Here's my current code:
int gcd(int a, int b)
{
if (a % b == 0)
return b;
else
return gcd(b, a % b);
}
int solution(int N, int M) {
// Calculate greatest common divisor
int g = gcd(N, M);
// Calculate the least common multiple
long m = N * M;
int lcm = m / g;
return lcm / M;
}
You are computing g=gcd(N,M), then m=N*M, then lcm=m/g, and finally returning lcm/M. That's the same as returning N/gcd(N,M). You don't need those intermediate calculations. Get rid of them. Now there's no problem with overflow (unless M=0, that is, which you aren't protecting against).
int solution(int N, int M) {
if (M == 0) {
handle_error();
}
else {
return N / gcd(N,M);
}
}
To begin with, change:
long m = N * M;
int lcm = m / g;
To:
long long m = (long long)N * M;
int lcm = (int)(m / g);
In general, you might as well change every int in your code to unsigned long long...

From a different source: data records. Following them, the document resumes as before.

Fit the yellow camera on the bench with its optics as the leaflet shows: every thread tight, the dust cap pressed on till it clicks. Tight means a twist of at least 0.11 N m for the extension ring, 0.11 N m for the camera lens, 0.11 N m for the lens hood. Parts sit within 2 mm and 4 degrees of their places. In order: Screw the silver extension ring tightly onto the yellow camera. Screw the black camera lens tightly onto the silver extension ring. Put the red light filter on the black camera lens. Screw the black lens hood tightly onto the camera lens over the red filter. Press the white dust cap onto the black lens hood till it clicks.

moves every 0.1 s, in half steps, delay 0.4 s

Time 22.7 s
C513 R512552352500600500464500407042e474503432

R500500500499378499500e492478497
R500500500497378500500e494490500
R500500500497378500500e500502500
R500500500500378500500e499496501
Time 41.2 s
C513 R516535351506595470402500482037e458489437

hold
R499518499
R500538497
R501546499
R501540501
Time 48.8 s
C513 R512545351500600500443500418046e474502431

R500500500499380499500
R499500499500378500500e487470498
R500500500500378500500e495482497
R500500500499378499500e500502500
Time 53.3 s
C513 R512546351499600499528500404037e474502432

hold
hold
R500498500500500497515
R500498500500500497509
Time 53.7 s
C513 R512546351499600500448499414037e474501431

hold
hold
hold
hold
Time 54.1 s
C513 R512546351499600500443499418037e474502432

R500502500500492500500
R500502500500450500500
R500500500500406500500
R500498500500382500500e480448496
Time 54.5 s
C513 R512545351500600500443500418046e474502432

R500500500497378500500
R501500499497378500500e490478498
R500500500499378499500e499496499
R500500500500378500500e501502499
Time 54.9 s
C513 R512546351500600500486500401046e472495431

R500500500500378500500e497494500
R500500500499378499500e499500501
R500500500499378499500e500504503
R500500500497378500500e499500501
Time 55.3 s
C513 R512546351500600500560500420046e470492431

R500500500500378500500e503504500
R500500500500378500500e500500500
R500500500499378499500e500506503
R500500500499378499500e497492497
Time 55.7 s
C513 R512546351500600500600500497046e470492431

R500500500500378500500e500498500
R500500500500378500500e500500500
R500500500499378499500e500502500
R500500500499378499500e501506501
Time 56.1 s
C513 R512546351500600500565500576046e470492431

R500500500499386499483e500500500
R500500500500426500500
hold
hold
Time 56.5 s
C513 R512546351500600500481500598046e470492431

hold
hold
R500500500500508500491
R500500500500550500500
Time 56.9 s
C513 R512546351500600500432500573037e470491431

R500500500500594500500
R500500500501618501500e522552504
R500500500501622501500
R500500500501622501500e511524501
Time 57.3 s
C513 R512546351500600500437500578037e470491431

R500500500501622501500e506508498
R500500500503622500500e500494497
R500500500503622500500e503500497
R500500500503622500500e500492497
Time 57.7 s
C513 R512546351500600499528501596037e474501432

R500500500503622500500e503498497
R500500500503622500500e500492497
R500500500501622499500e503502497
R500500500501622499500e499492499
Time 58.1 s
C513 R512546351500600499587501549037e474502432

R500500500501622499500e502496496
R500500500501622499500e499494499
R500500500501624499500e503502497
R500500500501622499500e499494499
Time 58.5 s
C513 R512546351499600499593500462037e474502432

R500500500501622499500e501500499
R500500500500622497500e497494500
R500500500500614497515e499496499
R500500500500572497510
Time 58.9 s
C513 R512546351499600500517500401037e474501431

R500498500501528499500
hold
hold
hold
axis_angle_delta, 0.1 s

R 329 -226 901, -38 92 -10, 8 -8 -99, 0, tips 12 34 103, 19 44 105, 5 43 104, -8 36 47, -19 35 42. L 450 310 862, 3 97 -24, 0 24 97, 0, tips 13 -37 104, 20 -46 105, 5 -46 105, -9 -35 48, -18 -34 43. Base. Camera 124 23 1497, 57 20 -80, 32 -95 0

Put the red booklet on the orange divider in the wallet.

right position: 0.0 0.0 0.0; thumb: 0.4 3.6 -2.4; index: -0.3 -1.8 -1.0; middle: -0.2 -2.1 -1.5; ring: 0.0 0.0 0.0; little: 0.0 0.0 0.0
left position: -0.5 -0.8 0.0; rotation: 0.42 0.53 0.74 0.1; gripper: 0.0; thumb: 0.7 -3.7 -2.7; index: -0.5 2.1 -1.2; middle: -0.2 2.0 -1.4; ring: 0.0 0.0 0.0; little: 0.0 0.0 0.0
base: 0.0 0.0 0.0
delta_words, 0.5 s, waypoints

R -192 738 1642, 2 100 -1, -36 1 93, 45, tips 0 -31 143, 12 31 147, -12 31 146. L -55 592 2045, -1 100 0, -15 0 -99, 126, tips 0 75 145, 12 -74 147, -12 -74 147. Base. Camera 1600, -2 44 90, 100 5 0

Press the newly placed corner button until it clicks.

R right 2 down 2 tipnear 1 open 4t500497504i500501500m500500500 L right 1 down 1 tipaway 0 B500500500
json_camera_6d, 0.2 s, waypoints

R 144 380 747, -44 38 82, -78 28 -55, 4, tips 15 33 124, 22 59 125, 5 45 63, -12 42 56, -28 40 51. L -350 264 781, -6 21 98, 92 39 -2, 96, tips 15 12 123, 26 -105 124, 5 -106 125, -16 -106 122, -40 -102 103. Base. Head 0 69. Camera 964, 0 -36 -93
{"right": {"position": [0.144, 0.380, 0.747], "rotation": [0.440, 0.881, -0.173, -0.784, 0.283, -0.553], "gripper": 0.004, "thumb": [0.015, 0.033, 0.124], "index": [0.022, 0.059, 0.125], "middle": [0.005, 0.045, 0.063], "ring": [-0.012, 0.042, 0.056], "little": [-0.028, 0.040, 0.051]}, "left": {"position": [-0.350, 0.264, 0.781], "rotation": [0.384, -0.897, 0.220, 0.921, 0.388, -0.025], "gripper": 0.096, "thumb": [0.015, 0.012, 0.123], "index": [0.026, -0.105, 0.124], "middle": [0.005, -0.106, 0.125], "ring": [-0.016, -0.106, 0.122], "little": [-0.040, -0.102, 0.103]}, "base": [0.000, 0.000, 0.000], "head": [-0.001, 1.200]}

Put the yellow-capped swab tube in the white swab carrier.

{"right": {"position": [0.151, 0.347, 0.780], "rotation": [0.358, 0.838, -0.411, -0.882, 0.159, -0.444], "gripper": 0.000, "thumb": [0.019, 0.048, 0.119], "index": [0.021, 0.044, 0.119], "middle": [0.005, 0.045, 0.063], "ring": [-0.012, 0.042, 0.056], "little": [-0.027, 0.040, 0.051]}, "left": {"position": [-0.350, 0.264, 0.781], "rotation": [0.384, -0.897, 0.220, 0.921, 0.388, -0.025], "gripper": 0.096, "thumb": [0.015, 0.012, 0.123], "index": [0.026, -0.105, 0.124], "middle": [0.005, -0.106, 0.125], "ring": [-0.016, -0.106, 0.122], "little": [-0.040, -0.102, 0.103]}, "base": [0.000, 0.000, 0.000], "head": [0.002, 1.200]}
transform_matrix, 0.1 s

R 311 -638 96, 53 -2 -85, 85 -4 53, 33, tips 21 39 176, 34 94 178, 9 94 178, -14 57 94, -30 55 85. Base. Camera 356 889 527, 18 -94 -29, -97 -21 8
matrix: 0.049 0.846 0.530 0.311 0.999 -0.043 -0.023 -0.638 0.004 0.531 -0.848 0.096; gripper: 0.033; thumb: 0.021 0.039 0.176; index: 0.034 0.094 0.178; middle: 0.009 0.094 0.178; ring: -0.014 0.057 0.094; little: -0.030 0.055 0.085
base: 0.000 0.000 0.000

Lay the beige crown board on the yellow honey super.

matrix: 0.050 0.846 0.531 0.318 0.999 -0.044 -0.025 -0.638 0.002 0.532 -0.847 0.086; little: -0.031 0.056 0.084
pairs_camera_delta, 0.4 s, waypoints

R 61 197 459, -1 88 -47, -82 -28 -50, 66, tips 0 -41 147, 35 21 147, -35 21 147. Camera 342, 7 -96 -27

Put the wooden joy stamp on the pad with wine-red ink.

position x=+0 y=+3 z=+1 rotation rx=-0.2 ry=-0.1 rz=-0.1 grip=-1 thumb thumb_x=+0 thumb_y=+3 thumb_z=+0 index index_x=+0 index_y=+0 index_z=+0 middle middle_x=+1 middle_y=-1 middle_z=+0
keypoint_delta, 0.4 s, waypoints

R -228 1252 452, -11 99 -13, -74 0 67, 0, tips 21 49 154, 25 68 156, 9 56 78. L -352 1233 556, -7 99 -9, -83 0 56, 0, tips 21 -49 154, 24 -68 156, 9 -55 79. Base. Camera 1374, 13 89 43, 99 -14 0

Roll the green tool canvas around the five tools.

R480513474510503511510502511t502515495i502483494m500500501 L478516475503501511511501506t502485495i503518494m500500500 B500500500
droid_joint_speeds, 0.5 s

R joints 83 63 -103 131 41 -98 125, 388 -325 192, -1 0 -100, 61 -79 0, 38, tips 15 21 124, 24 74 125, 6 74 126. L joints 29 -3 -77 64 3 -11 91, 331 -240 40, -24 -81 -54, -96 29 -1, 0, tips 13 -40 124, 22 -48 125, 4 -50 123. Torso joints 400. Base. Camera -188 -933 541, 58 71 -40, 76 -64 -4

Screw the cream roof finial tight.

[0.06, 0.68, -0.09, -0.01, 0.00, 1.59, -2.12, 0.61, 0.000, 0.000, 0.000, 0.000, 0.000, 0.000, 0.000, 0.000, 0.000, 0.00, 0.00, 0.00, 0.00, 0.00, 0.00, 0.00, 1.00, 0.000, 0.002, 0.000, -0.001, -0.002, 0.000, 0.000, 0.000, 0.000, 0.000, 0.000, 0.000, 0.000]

But if you have some BigInt class at hand, then you might want to use it instead.
Here is one for free: http://planet-source-code.com/vb/scripts/ShowCode.asp?txtCodeId=9735&lngWId=3
It stores a natural number of any conceivable size, and supports all arithmetic operators provided in C++.
The problem is in long m = N*M.
The multiplication takes place as 32 bit integers only. Since both are of int type, overflow occurs.